Yes, exactly. @QuinnBast I've been struggling with problems like these as well, but couldn't solve them by now.
@QuinnBast @pvorb Someone else ran into this issue a while back (no data #73). Let's continue the conversation there. I think I may have some relevant observations.
Having an issue with updated image (kubectl-flame:v0.2.5-jvm) to support CONTAINERD. While the initial use stopped the outright failure, I am seeing a new issue to try to launch the flame pod with an exit code of 255. Looks like @pvorb requests to address the following are included:
mountId, err := ioutil.ReadFile(fileName)
if err != nil {
return "", err
}
But still seeing a 255 exit code ( See below ):
[XXXXXXXXX ~]$ kubectl describe pod kubectl-flame-2e6ee77f-a3d8-4a47-a8f7-4ecd8668abf6-c42wn -n digital
Name: kubectl-flame-2e6ee77f-a3d8-4a47-a8f7-4ecd8668abf6-c42wn
Namespace: digital
Priority: 0
Node: aks-genericdev2-29844296-vmss00000s/10.124.178.217
Start Time: Mon, 12 Dec 2022 15:25:36 -0500
Labels: controller-uid=78458314-1f8c-4fb1-8377-873d7c188388
job-name=kubectl-flame-2e6ee77f-a3d8-4a47-a8f7-4ecd8668abf6
kubectl-flame/id=2e6ee77f-a3d8-4a47-a8f7-4ecd8668abf6
Annotations: sidecar.istio.io/inject: false
Status: Failed
IP: 10.124.178.227
IPs:
IP: 10.124.178.227
Controlled By: Job/kubectl-flame-2e6ee77f-a3d8-4a47-a8f7-4ecd8668abf6
Containers:
kubectl-flame:
Container ID: containerd://0e85d4002079c1b3e16fde732d8fb161f9bf1b99ba67dcb1c64843531173401c
Image: verizondigital/kubectl-flame:v0.2.5-jvm
Image ID: docker.io/verizondigital/kubectl-flame@sha256:aa4eb0f6fc0bae768d1c558bca27fd645e8f08e89e91b4c19d891562935bdbfd
Port:
Normal Pulling 22s kubelet Pulling image "verizondigital/kubectl-flame:v0.2.5-jvm" Normal Pulled 22s kubelet Successfully pulled image "verizondigital/kubectl-flame:v0.2.5-jvm" in 107.829551ms Normal Created 22s kubelet Created container kubectl-flame Normal Started 22s kubelet Started container kubectl-flame XXXXXXXXXX ~]$ kubectl logs kubectl-flame-2e6ee77f-a3d8-4a47-a8f7-4ecd8668abf6-c42wn -n digital {"type":"progress","data":{"time":"2022-12-12T20:25:37.220351389Z","stage":"started"}} {"type":"error","data":{"reason":"exit status 255"}}
Has anyone resolved this or see the same ?

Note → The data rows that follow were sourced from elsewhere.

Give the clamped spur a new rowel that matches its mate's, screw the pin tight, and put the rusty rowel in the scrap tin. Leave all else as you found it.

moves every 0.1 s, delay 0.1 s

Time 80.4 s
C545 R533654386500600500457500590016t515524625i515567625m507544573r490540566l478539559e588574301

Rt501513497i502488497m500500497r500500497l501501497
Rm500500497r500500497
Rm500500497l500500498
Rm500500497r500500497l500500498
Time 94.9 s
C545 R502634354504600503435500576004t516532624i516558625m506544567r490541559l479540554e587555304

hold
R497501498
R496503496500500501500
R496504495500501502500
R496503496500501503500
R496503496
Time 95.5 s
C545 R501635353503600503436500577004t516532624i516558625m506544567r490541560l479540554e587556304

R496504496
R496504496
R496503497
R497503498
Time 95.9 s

Running in AKS, with the following runtimes:
System Info: Machine ID: 88e8a329cbd84a22b389208937c90476 System UUID: 3da54c3e-3793-42e5-a949-caef8484533e Boot ID: 6bb95a01-f8c7-4c6b-a66e-70ff03cb2c8d Kernel Version: 5.4.0-1094-azure OS Image: Ubuntu 18.04.6 LTS Operating System: linux Architecture: amd64 Container Runtime Version: containerd://1.6.4+azure-4 Kubelet Version: v1.23.12 Kube-Proxy Version: v1.23.12
Can this be leveraged to work with crio-d?